In 1978 in Nicaragua, the popular and progressive Sandinista movement overthrows the US-backed dictator Anastasio Samoza. The US then launches a military occupation in order to prevent “another Cuba.” A program of terrorism and economic sabotage is begun, which leads to the US support of the infamous Contra death squads. The Contras prove to be one of the most brutal fighting forces Latin America has ever seen, infamous for burning down schools, churches and hospitals as well as using mass murder, rape and torture. The Contras massacre whole villages though to be sympathetic to the Sandinistas. Over 60,000 die. President Reagan labels them as “freedom fighters.”

Summation
From these examples alone—Korea, Indonesia, East Timor, Greece, Chile and Nicaragua, which are merely the most prominent of many dozens more ready-made examples including the Vietnam War—we can see that United States foreign policy has never been driven by a devotion to any kind of morality, nor by any kind of longing for freedom or democracy. From the start, the United States has been driven by the necessity to make the world safe for investment by capitalism, to enrich US armaments who contribute generously to Congress members, to prevent the development of any society which becomes an example of an independent alternative to the capitalist model and to extend its political and economic control over as much of the globe as possible.
Everyone alive today remembers the media immediately after the events of 9/11. “Why Do They Hate Us So Much?” the newspapers asked. Gee, I don’t know. Perhaps dropping bombs really pisses some “less civilized” people off. This is a simple list of the nations bombed since World War II:

China 1945-46, Korea 1950-53, China 1950-53, Guatemala 1954, Indonesia 1958, Cuba 1959-60, Guatemala 1960, Congo 1964, Peru 1965, Laos 1965-73, Vietnam 1961-73. Cambodia 1969-70, Guatemala 1967-69, Grenada 1983, Libya 1986, El Salvador 1980s, Nicaragua 1980s, Panama 1989, Iraq 1991-2002, Sudan 1998, Afghanistan 1998, Yugoslavia 1999, Afghanistan 2001 and Iraq 2003 (1).

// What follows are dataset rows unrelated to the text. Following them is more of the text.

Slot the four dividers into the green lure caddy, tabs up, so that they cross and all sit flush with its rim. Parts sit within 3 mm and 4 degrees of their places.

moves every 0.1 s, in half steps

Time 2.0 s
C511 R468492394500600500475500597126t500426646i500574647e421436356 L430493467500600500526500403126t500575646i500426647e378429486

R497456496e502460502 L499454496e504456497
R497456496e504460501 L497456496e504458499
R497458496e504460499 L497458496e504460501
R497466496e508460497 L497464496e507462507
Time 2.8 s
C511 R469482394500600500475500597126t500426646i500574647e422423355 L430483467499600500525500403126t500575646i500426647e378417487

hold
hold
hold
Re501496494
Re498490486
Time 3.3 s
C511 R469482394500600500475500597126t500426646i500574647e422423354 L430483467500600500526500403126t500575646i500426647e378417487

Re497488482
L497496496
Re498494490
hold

It is worth noting that violence and exploitation are also not limited to outside the US borders, either. Of all western nations, the US has the greatest income inequality. 40% of the wealth is controlled by 1% of the population. The US has the greatest discrepancy in the world between the wealthy and the poor when it comes to health care, and also when it comes to life expectancy.

Finally, the Land of the Free has the highest number of its population in prison than any other state in the world (2). And all this is without mentioning the minute details of the oppressive structure of the class society as it exists for us every day. These sorts of atrocities will continue until this capitalist system is done away with through struggle and revolution in the US.

On the day of American Independence, among all other days, this is a fact for all of us to remember.

(1) Taken from Australian Options Quarterly No. 31, Summer 2002.